Machine learning for genomics in life sciences and biotechnology
Because of the incredible promise that ML has shown for genomics applications such as drug discovery, diagnostics, precision medicine, agriculture, and biological research, more and more life science and biotech organizations are leveraging ML to analyze genomic data for population health and predictive analytics. As per the market research study, which takes into account technology, functionality, application, and region, the global AI in the genomics market is forecasted to reach $1.671 billion by 2025 from $202 million in 2020 (https://www.marketsandmarkets.com/Market-Reports/artificial-intelligence-in-genomics-market-36649899.html). The main drivers for this growth can be attributed to the need to control spiraling drug costs, increasing public and private investments, and, most importantly, the adoption of AI solutions in precision medicine. The recent COVID-19 pandemic has played its part in accelerating the adoption of AI for genomics as well (https://www.jmir.org/2021/3/e22453/). Even though the outlook for ML for genomics is exciting, there is a lack of a skilled workforce to develop, manage, and apply these ML methodologies in genomics. Additionally, integrating these ML systems into existing systems is a challenging task that requires a proper understanding of the concepts and techniques. For researchers to stand out from the crowd and contribute to data-driven decisions by the company, they must have the necessary skill set.

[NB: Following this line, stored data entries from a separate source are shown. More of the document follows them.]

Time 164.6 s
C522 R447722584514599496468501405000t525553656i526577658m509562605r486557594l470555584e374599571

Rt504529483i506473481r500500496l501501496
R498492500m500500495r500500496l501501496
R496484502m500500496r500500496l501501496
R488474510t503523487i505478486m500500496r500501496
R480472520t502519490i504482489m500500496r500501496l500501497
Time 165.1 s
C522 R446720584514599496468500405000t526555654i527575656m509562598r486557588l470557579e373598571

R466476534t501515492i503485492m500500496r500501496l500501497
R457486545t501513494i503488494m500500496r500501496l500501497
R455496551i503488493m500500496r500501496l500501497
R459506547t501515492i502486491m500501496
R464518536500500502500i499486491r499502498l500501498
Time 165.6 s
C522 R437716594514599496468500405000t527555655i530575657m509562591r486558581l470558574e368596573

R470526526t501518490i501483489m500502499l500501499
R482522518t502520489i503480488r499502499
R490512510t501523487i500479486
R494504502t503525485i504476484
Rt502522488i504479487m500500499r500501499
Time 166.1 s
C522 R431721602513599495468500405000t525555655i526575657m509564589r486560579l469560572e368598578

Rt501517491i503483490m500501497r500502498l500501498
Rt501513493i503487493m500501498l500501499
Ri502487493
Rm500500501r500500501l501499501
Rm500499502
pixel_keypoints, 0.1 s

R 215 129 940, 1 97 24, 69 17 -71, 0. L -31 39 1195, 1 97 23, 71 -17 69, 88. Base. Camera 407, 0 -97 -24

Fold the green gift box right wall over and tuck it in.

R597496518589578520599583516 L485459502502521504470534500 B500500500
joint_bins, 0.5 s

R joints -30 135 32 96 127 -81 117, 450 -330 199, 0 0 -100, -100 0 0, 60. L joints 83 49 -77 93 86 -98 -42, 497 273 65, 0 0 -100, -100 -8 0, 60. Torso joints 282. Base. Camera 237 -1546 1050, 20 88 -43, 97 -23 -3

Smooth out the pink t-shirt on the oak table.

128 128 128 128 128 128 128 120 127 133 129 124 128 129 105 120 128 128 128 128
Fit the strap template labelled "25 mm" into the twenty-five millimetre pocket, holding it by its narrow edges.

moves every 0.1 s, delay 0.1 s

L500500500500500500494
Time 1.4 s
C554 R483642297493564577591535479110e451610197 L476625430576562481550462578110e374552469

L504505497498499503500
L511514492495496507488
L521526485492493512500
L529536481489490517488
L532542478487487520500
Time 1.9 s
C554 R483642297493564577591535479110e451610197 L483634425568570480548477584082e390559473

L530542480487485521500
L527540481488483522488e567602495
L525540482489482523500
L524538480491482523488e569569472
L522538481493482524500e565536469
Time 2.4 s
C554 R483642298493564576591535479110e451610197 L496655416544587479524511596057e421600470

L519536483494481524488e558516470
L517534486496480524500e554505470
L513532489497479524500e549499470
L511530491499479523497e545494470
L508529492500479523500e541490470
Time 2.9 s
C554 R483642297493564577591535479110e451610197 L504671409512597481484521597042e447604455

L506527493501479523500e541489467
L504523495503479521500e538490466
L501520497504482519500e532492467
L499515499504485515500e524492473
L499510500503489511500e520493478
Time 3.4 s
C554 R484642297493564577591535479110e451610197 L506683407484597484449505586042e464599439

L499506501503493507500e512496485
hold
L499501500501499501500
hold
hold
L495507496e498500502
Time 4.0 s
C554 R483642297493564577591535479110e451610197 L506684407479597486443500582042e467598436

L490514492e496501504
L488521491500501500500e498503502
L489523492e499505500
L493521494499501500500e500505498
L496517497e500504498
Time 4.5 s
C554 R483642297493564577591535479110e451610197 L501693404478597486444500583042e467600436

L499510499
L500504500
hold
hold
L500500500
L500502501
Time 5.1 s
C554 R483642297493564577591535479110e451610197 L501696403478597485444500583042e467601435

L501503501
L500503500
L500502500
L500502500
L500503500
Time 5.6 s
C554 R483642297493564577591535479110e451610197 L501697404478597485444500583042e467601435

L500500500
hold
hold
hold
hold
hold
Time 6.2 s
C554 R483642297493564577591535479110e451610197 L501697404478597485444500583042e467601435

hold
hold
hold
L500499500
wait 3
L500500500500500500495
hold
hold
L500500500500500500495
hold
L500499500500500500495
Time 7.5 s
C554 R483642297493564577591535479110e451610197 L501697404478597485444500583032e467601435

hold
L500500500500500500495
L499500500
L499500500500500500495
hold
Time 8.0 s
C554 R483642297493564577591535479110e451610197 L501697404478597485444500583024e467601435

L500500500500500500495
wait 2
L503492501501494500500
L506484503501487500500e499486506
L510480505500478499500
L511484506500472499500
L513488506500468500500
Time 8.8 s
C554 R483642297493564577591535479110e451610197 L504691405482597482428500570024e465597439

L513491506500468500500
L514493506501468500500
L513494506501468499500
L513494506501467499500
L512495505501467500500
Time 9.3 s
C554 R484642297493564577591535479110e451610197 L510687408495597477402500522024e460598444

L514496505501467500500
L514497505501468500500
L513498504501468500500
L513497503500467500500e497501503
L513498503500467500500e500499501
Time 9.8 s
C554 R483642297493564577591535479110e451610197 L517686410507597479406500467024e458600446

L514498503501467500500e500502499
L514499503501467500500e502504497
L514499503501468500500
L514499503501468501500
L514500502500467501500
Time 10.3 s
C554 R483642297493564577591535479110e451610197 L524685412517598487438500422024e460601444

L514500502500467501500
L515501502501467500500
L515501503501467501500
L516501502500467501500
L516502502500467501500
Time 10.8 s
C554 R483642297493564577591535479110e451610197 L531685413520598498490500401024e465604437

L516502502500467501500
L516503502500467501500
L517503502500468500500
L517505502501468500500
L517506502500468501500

This book will address the problem of the skill gap that currently exists in the market. This book is a Swiss Army knife for any research professional, data scientist, or manager who is getting started with genomic data analysis using ML. This book highlights the power of ML approaches in handling genomics big data by introducing key concepts, employing real-life business examples, use cases, best practices, and so on to help fill the gaps in both the technical skill set as well as general mentality within the field.
Exploring machine learning software
Before we start the tutorials, we will need some tools. To accommodate users regarding their specific operating system requirements, we will use ML software that is compatible across all operating systems, whether it’s Windows, macOS, or Linux. We will be using Python programming language and the Python libraries such as BioPython for genomic data analysis, Scikit-learn for ML building, and Keras to train our DL models. Let’s take a closer look at these pieces of ML software.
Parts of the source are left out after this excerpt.